“Why,” Tom Foley asked in a New Haven visit Thursday, “should I write my own check?”
Foley wrote a big check four years ago — an $11 million check — to his own campaign for governor.
The Republican businessman has unofficially been running for governor again this year. This time, he said, he plans to qualify for Connecticut’s public-financing Citizens Election Program. After he qualifies, he’ll decide whether or not to go ahead and accept government money rather than finance the bulk of his campaign again out of his own pocket.
“I was not in favor the public-financing law,” Foley said. But “it’s here. It’s been changed. I think people who don’t use it now are disadvantaged.”
Foley made the remarks in a conversation outside the weekly New Haven police CompStat data-sharing meeting at 1 Union Ave. (Click on the video at the top of the story to watch excerpts of the conversation.) It was his second visit to New Haven to check in on community policing since he began unofficially running for governor again. Click here to read about an event his think tank sponsored downtown, at which he invited Chief Dean Esserman to deliver an address. (The two are pictured conversing after CompStat Thursday.)
Foley was one of a wave of wealthy business people to pour millions of dollars into campaigns for elected office in states around the country in 2010. (Another was Republican Linda McMahon, who ran for a U.S. Senate seat both in 2010 and 2012. Democrat Ned Lamont also self-financed a gubernatorial primary in 2010.) It turned out that while candidates need lots of money to win statewide office, there may be a tipping point beyond which extra millions don’t help.
Foley narrowly lost to Democrat Dannel P. Malloy in the 2010 general election. Now he’s itching for a rematch. He hasn’t formally announced his candidacy, but he has been playing the part of candidate in appearances around the state for months now. (He said he will make his formal decision on running “soon.”)
Malloy won the office in 2010 while making use of Connecticut’s voluntary public-financing system, which gave him $6 million in taxpayer dollars. The idea behind the system is to allow more kinds of candidates to run and to prevent the wealthy from dominating elections. Foley spent $13 million on the race. He spent all but $2 million of that total, raising the rest privately.
If he proceeds with an official campaign this year, Foley said, he plans to seek to raise the $250,000 in small ($5 to $100) individual contributions necessary to qualify for public-financing. He hasn’t yet decided whether then to proceed with the program, he said.
What’s different this time?
“They changed the laws,” he said. “They’ve made it harder to raise money and finance a campaign without using” public financing. “People who can contribute have been further restricted.”

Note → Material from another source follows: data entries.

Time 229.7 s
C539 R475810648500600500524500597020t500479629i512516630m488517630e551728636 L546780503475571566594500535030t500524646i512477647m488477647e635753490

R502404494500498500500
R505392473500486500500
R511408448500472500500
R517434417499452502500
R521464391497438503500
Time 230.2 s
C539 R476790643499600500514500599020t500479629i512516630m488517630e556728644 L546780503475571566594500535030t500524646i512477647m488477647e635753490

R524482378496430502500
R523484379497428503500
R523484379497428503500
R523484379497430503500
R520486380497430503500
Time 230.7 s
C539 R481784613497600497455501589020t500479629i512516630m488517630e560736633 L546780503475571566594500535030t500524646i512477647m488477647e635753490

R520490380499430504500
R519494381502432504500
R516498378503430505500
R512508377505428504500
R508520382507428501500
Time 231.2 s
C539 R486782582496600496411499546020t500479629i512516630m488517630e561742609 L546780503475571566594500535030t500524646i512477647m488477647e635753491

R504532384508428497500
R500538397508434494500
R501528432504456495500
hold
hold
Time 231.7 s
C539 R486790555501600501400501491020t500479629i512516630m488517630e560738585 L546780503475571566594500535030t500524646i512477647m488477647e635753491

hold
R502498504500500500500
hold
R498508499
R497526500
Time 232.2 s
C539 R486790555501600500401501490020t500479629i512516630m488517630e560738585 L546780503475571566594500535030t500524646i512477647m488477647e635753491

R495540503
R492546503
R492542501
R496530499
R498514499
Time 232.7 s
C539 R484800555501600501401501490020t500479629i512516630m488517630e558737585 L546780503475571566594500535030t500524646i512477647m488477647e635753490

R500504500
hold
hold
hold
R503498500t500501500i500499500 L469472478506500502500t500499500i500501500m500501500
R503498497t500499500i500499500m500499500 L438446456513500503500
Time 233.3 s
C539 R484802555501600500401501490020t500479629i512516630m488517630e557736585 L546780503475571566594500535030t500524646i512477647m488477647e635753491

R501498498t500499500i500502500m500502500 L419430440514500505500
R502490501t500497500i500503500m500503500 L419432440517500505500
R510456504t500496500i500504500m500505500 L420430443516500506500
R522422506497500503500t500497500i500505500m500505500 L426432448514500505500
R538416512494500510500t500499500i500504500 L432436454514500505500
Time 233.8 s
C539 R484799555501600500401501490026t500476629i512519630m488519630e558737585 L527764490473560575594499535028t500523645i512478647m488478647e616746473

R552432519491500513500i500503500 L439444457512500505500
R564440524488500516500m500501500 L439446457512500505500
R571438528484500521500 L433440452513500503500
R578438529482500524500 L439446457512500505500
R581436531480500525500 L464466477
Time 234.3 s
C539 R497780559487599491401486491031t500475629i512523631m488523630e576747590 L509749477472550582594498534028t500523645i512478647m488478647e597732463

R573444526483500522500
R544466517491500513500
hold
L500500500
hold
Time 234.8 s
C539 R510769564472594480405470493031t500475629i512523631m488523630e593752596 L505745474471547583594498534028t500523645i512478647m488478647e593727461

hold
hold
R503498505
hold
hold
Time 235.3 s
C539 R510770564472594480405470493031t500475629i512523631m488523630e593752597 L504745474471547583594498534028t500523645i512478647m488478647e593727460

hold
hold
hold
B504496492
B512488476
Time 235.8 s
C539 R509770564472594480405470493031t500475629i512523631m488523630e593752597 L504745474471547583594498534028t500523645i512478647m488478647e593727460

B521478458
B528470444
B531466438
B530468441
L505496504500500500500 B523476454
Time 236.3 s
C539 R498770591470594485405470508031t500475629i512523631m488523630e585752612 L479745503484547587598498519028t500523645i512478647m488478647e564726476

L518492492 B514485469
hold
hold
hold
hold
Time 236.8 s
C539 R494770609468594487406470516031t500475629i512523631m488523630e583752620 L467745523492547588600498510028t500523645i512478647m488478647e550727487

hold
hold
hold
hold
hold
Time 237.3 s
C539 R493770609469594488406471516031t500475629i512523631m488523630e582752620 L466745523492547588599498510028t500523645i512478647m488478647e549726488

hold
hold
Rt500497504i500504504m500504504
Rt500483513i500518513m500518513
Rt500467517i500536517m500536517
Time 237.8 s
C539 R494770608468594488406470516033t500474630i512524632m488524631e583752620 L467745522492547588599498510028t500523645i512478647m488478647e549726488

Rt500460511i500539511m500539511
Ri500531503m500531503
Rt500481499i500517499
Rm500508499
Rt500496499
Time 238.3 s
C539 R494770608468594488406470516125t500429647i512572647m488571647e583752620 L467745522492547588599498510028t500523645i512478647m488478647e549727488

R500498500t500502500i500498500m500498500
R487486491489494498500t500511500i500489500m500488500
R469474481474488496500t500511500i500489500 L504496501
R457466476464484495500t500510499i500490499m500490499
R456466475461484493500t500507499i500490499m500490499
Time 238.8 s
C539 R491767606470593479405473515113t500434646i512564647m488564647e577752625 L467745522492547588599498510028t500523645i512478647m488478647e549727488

When he began his 2010 campaign, he noted, the public-financing system offered qualifying gubernatorial candidates $3 million. In the midst of the campaign legislators raised the amount to $6 million. By that time, he had already been spending his own money and it was too late to qualify, for public financing, he said. (The state upped the amount because of a U.S. Supreme Court ruling at that time declared unconstitutional public-financing “triggers” — under which a publicly-financed candidate gets extra money once his or her opponent spends more than a certain amount of money. While the state grant to gubernatorial candidates rose from $3 million to $6 million, the overall amount candidates could conceivably collect actually declined because of the removal of the triggers.)
Meanwhile, “most investment funds, hedge funds, and private equity firms” now fall under Securities and Exchange Commission (SEC) regulation, limiting their members from being able to contribute to his campaign this time around, Foley said. So perhaps he should just take the $6 million public-financing grant, which should be enough to run a campaign, especially considering the unlimited additional money that state political committees can pour into campaigns.
He was asked how taking public campaign dollars would gibe with his philosophical principles.
He acknowledged that he philosophically opposes public financing because “it skews the system in ways I am concerned about. … Asking taxpayers to pay for it, it’s a burden. … The law was passed; it wasn’t passed by me. If you want to become elected in Connecticut, you pretty much have to engage in the public-financing law, or write your own check. Why should I write my own check?”
The law’s threshold — requiring candidates to raise the $250,000 in small donations to qualify for public money — does make sense, he argued.
Collecting contributions from at least 2,500 supporters “legitimately sends a message” about a campaign’s viability, he said.
Another change since Foley last ran for governor: Individuals can give up to $10,000, rather than $5,000, to party committees. Look for those committees to play a huge role this year in the ever-escalating campaign financial arms race.